Hot topic: Why the cancer drugs market has staying power
What’s been the biggest pharma story of the last five years? Obesity drugs, of course. They are on a roll – and sales will continue to skyrocket.
This year they make up four of the top 10 selling drugs by dollar value. The big four – Ozempic, Mounjaro, Wegovy and Zepbound – are collectively expected to pull in around $60bn.
And by 2030, five of the top 10 are due to be GLP-1 weight-loss drugs, according to data analysts Evaluate Pharma.
The obesity segment is predicted to grow much faster than today’s most valuable area, cancer drugs. One forecast has sales of obesity drugs expanding at an astonishing compound annual rate of around 17%, compared to 11% for cancer drugs.
Yet the surprising thing is that cancer drugs will still represent a bigger market in 2030 than obesity drugs – potentially by quite a margin.
Forecasts vary, of course. But, taken as a whole, they suggest the oncology market will retain its preeminent position.
Two well respected outfits (Allied Market Research and KBV Research) put the oncology drugs market as being worth around $275bn in 2030. They are at the lower end.

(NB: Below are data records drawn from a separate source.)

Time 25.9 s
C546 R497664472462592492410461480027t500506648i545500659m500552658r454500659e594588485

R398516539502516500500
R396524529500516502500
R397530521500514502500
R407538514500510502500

Two others, Strategic Market Research and Fortune Business Insights, pin the tail on the donkey at a little under $500bn, while Coherent Market Insights has it at $533bn.

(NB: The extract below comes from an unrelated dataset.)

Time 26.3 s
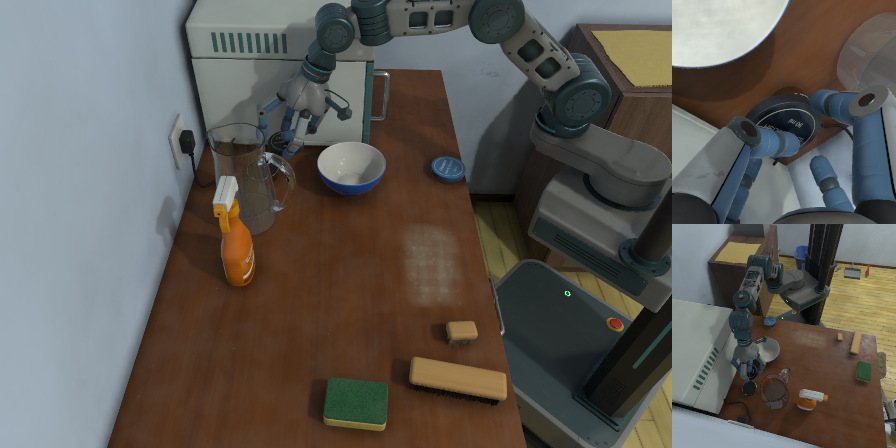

Meanwhile, most forecasts have the obesity / weight-loss drugs market as being worth somewhere between $100bn and £175bn in 2030.
Clearly, the latter is growing from a much, much smaller base – one that was virtually non-existent just a few years ago.

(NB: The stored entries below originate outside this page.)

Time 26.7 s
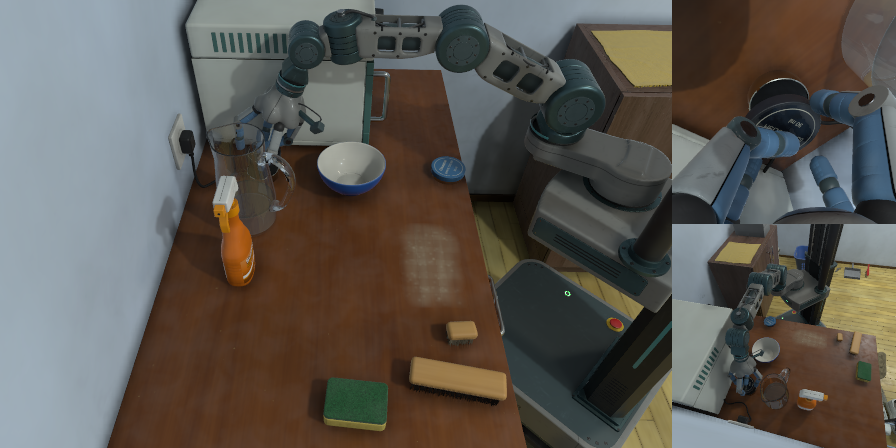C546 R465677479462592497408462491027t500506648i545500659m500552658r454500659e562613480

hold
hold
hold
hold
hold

But the fact there appears to be no crossover between the lower forecasts for the cancer drugs market, and the higher forecasts for the obesity drugs market, tells us something: not to underestimate the importance of the oncology market.
Cancer drugs may not be the huge story they once were. The revolution wrought by the introduction of immunotherapies like Merck & Co’s Keytruda (still the world’s highest selling individual drug, topping $30bn a year, but going off patent soon), is now firmly in the rearview mirror.
Our improved understanding of the biology of cancer – that even one type of cancer is actually a myriad of different diseases, which thus requires a myriad of different drugs – also suggests a fractured future oncology market comprised of lots of ‘smaller’ drugs (in terms of $ sales, not patient impact).
By contrast, the obesity market looks set to be dominated by a few mega-blockbusters which will grab the headlines by virtue of their very size.
But those smaller slices do add up. Cancer drugs also give people facing death the hope of more life, which means that – rightly or wrongly – they are often valued more highly in dollar terms than other therapeutics.
Looking beyond 2030, the picture becomes less and less clear. Healthcare providers around the world are likely to be more cash-strapped than ever.
Will they prioritise weight-loss drugs, which show huge promise in preventing a range of obesity-related diseases, including cancer? Will they prioritise the next generation of highly promising cancer treatments, which people will no doubt demand, but are likely to be costly? Or will they somehow manage to fund both?